Я хожу. Хожу каждый день. Войди в ритм, как говорят в тюрьме. Обзаведись привычками. Выйдя на свободу, первым делом я купил себе секс. Те, кого не ждут, у кого нет жены или любимой, последние недели две до освобождения говорят только о бабах. Как они пойдут в город, найдут симпатичную девку. Как пойдут прямо к банкомату, снимут деньги. На секс: греческий, французский, шведский. Полный комплект, все флаги будут в гости к нам. Сидят в камере и мечтают: какие же отвязные шлюхи на Остебро [11]. Такие отвязные. На Остебро такие отвязные девчонки.

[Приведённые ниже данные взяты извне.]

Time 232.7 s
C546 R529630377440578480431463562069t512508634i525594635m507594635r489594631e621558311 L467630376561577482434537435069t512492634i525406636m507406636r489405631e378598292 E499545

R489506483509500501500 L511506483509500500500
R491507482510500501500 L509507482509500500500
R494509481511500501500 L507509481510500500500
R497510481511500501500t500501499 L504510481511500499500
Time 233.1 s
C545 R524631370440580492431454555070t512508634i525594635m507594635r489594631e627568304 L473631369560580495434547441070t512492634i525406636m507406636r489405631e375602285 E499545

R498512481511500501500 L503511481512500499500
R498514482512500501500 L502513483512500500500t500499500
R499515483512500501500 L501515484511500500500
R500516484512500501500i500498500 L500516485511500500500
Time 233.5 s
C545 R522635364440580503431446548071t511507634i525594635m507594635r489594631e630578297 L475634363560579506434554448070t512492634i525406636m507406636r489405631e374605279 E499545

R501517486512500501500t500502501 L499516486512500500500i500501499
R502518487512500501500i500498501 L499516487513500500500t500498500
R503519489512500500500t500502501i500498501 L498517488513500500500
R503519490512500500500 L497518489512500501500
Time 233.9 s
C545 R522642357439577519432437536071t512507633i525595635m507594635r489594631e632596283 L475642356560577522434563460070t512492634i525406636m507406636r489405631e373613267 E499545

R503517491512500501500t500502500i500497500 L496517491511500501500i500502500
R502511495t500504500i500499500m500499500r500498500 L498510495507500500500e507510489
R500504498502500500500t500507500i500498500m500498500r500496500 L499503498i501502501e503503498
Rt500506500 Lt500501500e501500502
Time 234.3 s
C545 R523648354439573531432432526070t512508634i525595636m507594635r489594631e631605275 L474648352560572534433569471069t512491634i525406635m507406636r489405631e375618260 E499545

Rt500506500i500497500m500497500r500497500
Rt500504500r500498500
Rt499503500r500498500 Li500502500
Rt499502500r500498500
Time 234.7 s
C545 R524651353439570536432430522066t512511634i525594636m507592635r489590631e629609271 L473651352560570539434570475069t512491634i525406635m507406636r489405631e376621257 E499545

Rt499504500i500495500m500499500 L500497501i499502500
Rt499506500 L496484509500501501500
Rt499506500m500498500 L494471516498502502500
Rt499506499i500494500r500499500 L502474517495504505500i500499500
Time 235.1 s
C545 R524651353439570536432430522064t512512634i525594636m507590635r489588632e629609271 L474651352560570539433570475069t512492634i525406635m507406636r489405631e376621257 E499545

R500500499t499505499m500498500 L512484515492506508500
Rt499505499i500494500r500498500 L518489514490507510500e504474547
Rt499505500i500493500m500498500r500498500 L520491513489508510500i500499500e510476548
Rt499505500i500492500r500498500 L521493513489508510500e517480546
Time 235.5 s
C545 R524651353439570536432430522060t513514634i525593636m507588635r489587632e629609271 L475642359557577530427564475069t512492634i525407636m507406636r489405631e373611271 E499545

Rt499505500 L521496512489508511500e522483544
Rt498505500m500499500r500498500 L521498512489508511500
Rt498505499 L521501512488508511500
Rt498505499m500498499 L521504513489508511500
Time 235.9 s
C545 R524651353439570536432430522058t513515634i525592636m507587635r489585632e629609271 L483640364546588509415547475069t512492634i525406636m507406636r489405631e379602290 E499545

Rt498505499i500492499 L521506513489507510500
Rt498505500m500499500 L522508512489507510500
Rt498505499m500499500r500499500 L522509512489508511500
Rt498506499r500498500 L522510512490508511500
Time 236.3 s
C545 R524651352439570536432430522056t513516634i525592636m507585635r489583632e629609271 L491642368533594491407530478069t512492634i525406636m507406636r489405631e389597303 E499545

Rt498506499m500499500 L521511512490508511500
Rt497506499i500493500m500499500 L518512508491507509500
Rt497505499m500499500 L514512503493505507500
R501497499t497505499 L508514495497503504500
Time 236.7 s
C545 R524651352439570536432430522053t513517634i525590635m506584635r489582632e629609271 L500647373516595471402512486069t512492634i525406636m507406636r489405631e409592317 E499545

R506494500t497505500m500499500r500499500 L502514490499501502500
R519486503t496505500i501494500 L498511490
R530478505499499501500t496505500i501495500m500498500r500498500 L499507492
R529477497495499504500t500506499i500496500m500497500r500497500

Очутившись в тюрьме, я думал: и что теперь? Войди в ритм, говорили мне. И вот я хожу. Сегодня шел за старым придурком. Санитаром леса, что живет надо мной. Его взгляд шнырял от помойки к помойке. Я смотрел, как он вытягивает шею, выходя на перекрестки. А может, попадется контейнер, может, и на моей улице будет праздник? Завидев добычу, он шел через дорогу, не сводя глаз с контейнера, ничто не могло его остановить. Контейнер, полный негодных вещей, не нужных никому, кроме него. Я ходил за ним часа два. Пока совсем не рассвело, и я смог купить себе первую бутылку пива. Новый ритм.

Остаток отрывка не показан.